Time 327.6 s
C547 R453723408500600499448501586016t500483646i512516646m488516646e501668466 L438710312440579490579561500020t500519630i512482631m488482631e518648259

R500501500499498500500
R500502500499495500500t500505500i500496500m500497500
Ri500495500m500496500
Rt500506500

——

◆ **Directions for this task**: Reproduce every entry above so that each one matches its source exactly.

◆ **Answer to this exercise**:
Time 327.6 s
C547 R453723408500600499448501586016t500483646i512516646m488516646e501668466 L438710312440579490579561500020t500519630i512482631m488482631e518648259

R500501500499498500500
R500502500499495500500t500505500i500496500m500497500
Ri500495500m500496500
Rt500506500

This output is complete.